SPENCER— The unusual aspect of Tuesday afternoon’s North Rowan-Salisbury baseball game was that Daniel Moore kept having to pitch with runners on base.

Not surprising, though, was the way North’s ace recovered when trouble loomed. He pitched out of two early jams and helped the Cavaliers to a 12-2 six-inning win over their 2A Central Carolina Conference rival.

The win put North in sole possession of first place in the league at 9-3 overall and a perfect 6-0 one time through the conference. Salisbury fell to 6-3 overall, 4-1 in the CCC.

Hornet Daniel Wallace opened the game by smoking a single to left field. Then Cole Grams followed with a walk, and it became clear that Moore wasn’t quite himself. The 6-foot-5 lefty was still recovering from a bout of strep throat suffered last week.

“I was a little weak early, but I got some Gatorade and I felt OK,”Moore said.“I never could get a good rhythm out there. I was all over the place early and late in the game it seemed like Iwas just barely missing my spots.”

Tommy Ludwig’s RBI single to end the first was Salisbury’s second hit of the inning, the same number Moore generally yields per game. The Hornets ended up with four, and while Moore struck out seven, the four walks he allowed were the most since the season opener.

Moore wasn’t the only one uncomfortable on the mound. Salisbury starter Michael Blount ran into trouble in the first inning after back-to-back two-out walks. Aaron Rimer’s sacrifice fly had tied the game at 1-all before Moore and Eric Mowery walked with two outs. Cass Jarrett followed with a ground-rule double over the left-field fence, and Tad Ogg drilled a single to right field to bring home two runs for a 4-1 lead.

Moore walked Grams to force in a run in the top of the second, but he bounced back to end the threat with a strikeout and tapper back to the mound.

The Hornets only trailed 4-2, but knew their chances were slipping away.

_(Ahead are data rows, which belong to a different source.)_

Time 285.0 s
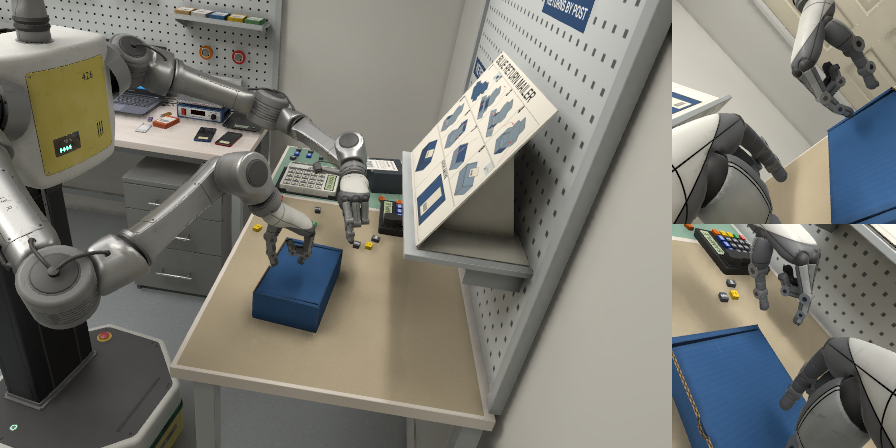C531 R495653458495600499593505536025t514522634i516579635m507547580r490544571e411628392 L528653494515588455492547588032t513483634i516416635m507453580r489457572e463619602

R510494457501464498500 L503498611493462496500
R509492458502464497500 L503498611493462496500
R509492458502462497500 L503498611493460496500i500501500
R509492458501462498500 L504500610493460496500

“We started out the game putting the bat on the ball, but we left too many on,”Salisbury head coach Tom Sexton said. “If we had had one more positive at-bat in the early innings we could have made a game of it.”

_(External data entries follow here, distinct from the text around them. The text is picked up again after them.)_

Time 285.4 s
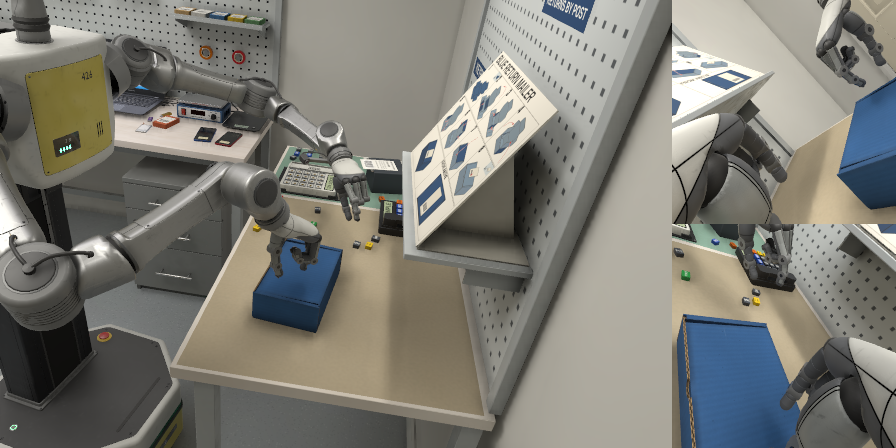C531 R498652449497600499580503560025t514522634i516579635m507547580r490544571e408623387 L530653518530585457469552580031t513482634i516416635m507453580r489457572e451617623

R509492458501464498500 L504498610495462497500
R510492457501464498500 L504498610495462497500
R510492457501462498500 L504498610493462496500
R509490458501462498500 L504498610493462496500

Instead, North began to pull away, one walk at a time. TheCavaliers were patient at the plate and took 12 walks, including two with the bases loaded in the bottom of the third. In the fourth, a walk and an error helped plate two more runs and put the Cavs up 9-2.

“Mike caught three games last week, so he hasn’t thrown from the mound in more than a week and he was rusty,”Sexton said of Blount, who walked nine and struck out three. “He put too many men on base and he knows that. In high school baseball, those runs are going to score.”

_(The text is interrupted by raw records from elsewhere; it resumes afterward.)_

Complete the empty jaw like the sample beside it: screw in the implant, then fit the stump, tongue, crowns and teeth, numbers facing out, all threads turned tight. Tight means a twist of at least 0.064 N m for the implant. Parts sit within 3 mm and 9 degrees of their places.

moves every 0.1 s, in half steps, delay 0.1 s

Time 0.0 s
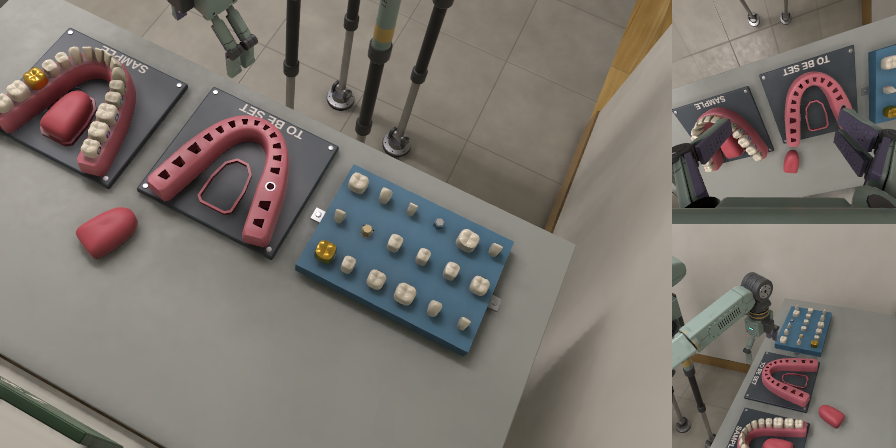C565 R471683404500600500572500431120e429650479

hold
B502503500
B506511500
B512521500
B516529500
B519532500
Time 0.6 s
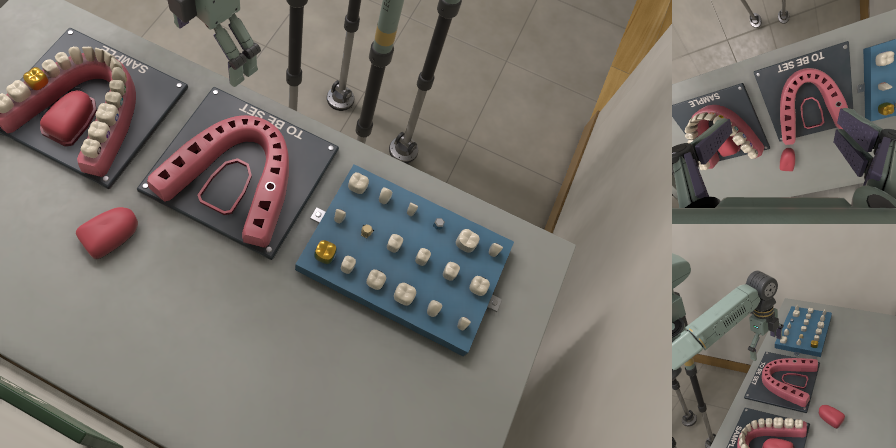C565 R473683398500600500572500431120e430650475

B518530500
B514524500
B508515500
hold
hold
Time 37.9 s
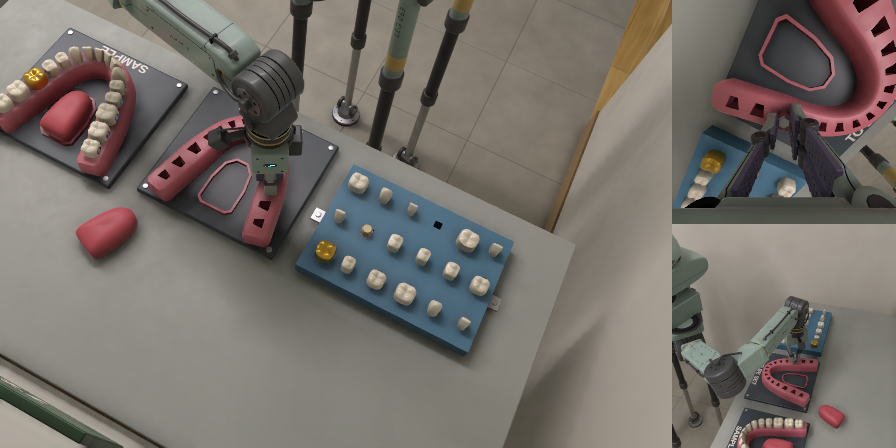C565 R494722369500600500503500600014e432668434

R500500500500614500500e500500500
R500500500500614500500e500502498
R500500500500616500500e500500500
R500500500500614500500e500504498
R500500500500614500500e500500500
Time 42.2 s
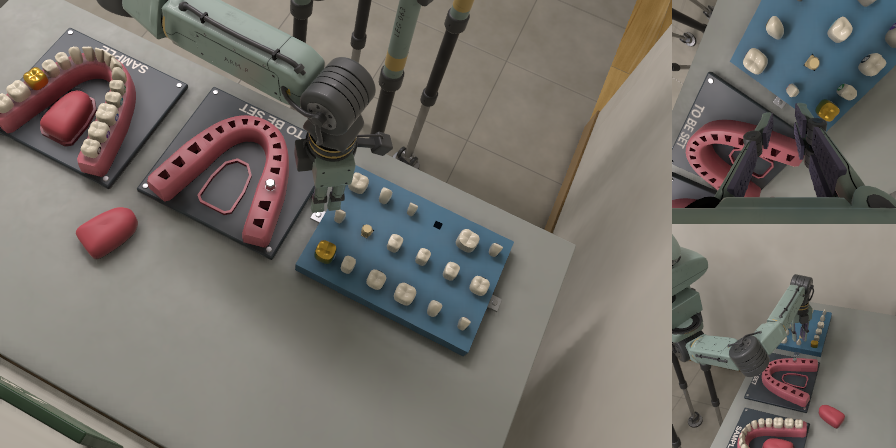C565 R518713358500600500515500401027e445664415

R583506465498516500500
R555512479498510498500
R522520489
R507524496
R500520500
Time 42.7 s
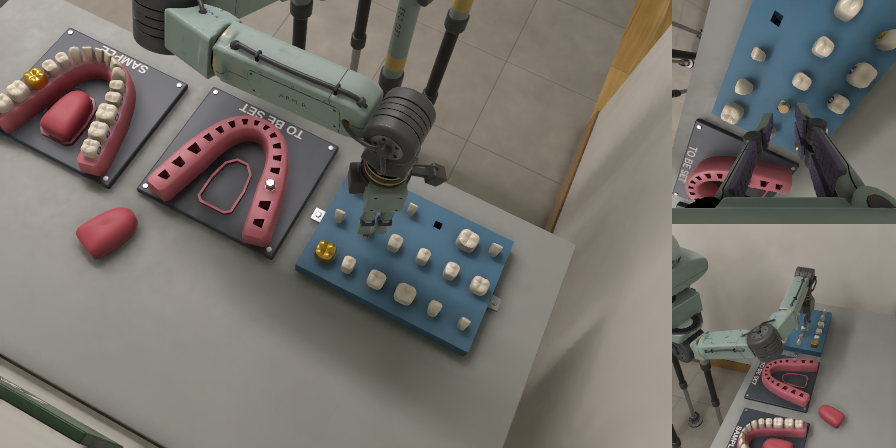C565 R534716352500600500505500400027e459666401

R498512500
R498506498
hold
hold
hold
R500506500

Moore picked things up in the third with a 1-2-3 inning. He then left two more runners on in the fourth when Phillip Goodman made a nice grab on Blount’s line drive down the first-base line to end the threat.

Salisbury went quietly in the fifth and sixth, as Moore retired the last eight batters he faced.

“He wasn’t anything near 100 percent. He was pitching on guts a lot today,”Kesler said of Moore, who missed three days of school last week. “He went out there and battled and worked his way through it.”

n

NOTES: North ended the game early with RBI singles from Rimer and Woodburn in the fifth and sixth. … Moore and Mowery each scored three times. … Moore’s walk total could have been higher. He went to a three-ball count nine times. … Sexton told his team not to be discouraged by the loss, as Salisbury still holds a firm grasp of second place in the CCC heading into a big game Friday against North Stanly. “Plain and simple, the way we see it is as a race for the top three spots,”Sexton said. “It’s been a long time since Salisbury has been in a race.”